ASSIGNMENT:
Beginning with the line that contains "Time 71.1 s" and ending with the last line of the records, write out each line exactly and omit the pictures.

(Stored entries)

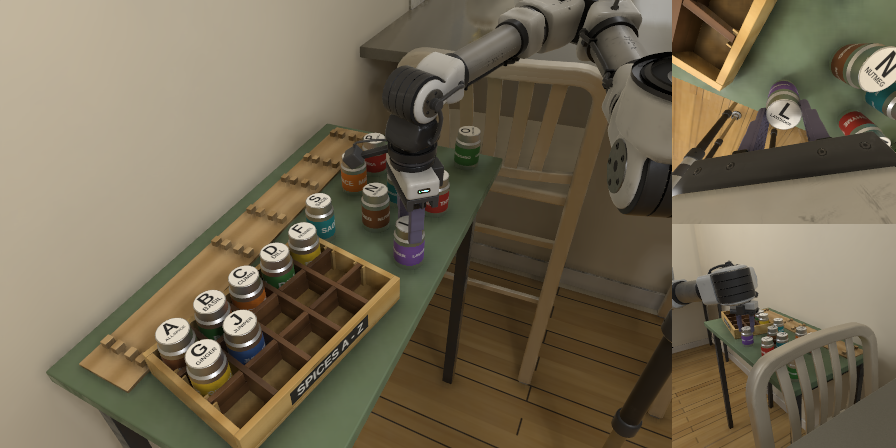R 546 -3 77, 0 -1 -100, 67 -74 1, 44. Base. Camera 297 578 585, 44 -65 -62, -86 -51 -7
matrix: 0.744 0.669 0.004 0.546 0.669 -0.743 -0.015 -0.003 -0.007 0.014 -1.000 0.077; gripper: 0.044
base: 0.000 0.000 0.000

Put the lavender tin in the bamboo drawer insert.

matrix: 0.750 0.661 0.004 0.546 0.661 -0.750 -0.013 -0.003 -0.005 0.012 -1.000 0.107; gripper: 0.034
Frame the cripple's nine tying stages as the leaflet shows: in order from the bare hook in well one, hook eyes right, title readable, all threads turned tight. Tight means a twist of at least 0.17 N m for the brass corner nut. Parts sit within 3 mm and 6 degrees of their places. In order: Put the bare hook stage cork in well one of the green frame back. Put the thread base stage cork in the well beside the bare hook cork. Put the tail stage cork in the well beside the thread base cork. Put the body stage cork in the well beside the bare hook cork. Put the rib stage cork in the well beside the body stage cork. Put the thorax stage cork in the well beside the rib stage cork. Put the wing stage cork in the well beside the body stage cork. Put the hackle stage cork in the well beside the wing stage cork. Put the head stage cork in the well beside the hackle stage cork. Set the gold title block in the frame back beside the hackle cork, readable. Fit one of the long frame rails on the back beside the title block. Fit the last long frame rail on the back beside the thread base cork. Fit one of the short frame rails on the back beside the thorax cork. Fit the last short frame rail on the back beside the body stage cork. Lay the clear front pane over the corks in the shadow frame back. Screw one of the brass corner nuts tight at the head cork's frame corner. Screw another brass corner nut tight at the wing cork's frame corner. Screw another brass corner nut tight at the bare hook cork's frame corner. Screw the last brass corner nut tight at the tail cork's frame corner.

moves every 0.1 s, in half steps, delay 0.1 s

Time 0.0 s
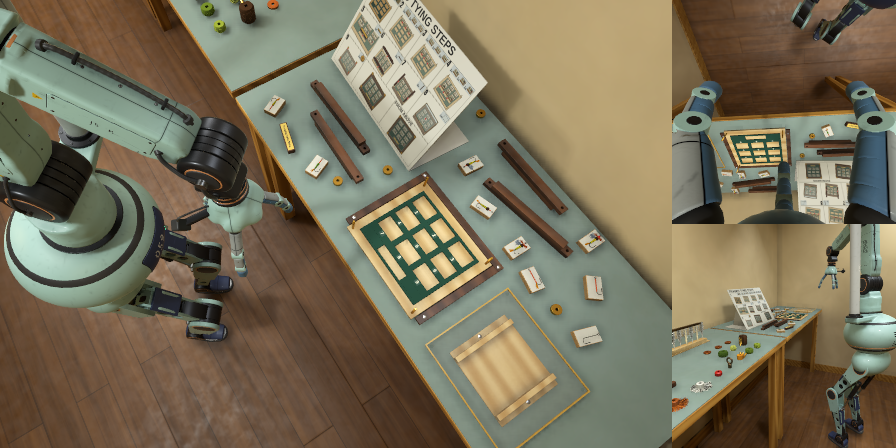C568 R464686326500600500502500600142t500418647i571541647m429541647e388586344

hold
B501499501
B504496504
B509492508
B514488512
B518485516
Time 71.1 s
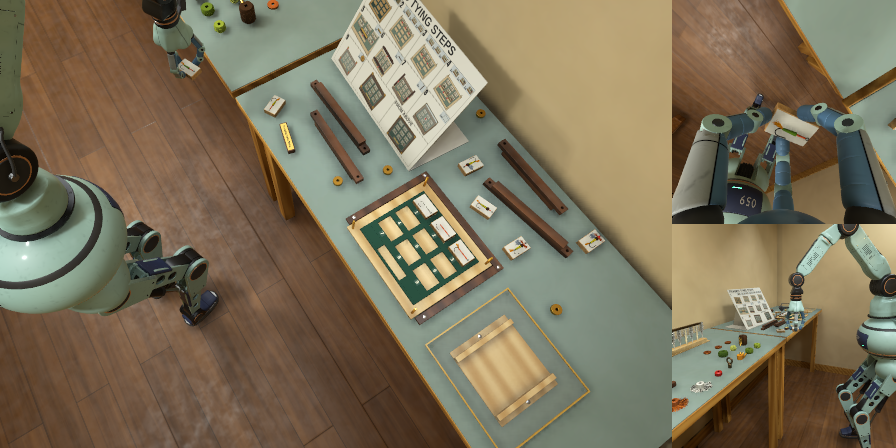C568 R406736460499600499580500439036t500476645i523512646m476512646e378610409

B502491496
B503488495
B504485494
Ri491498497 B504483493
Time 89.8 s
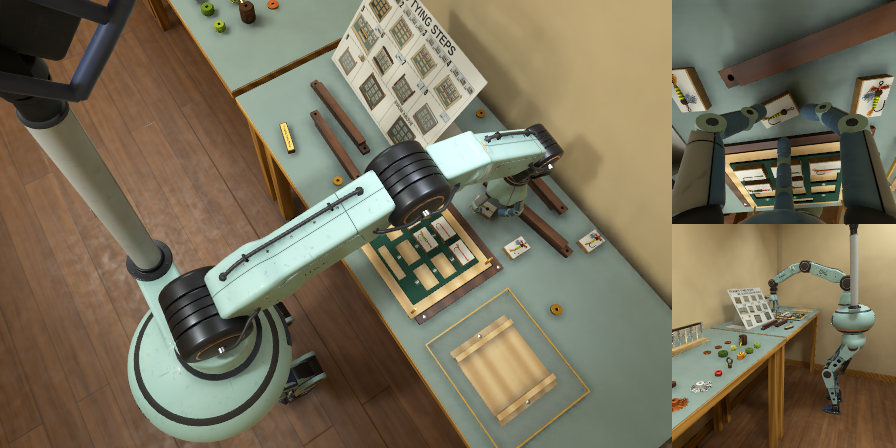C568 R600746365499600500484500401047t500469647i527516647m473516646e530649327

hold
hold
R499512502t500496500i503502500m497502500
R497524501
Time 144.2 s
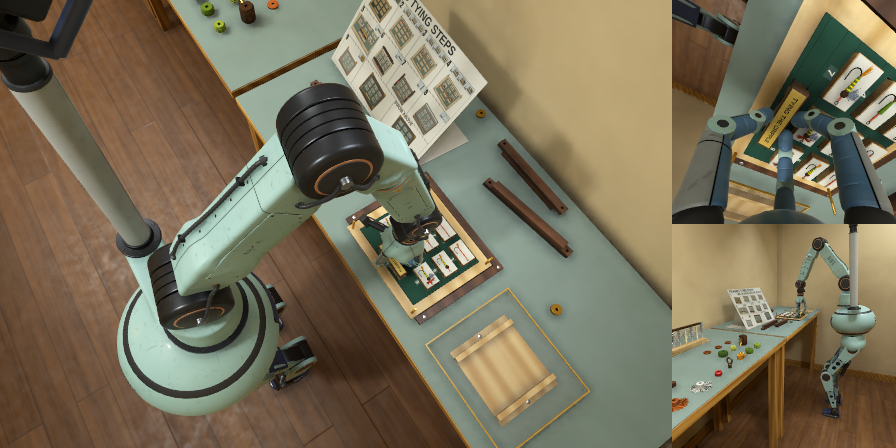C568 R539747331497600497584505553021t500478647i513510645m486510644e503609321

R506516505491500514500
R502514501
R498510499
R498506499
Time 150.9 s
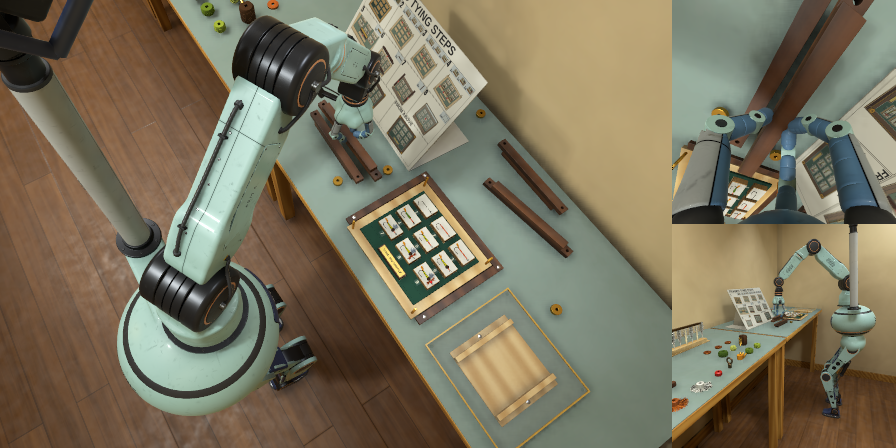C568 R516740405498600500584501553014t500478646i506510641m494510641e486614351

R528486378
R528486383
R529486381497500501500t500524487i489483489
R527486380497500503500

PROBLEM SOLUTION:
Time 71.1 s
C568 R406736460499600499580500439036t500476645i523512646m476512646e378610409

B502491496
B503488495
B504485494
Ri491498497 B504483493
Time 89.8 s
C568 R600746365499600500484500401047t500469647i527516647m473516646e530649327

hold
hold
R499512502t500496500i503502500m497502500
R497524501
Time 144.2 s
C568 R539747331497600497584505553021t500478647i513510645m486510644e503609321

R506516505491500514500
R502514501
R498510499
R498506499
Time 150.9 s
C568 R516740405498600500584501553014t500478646i506510641m494510641e486614351

R528486378
R528486383
R529486381497500501500t500524487i489483489
R527486380497500503500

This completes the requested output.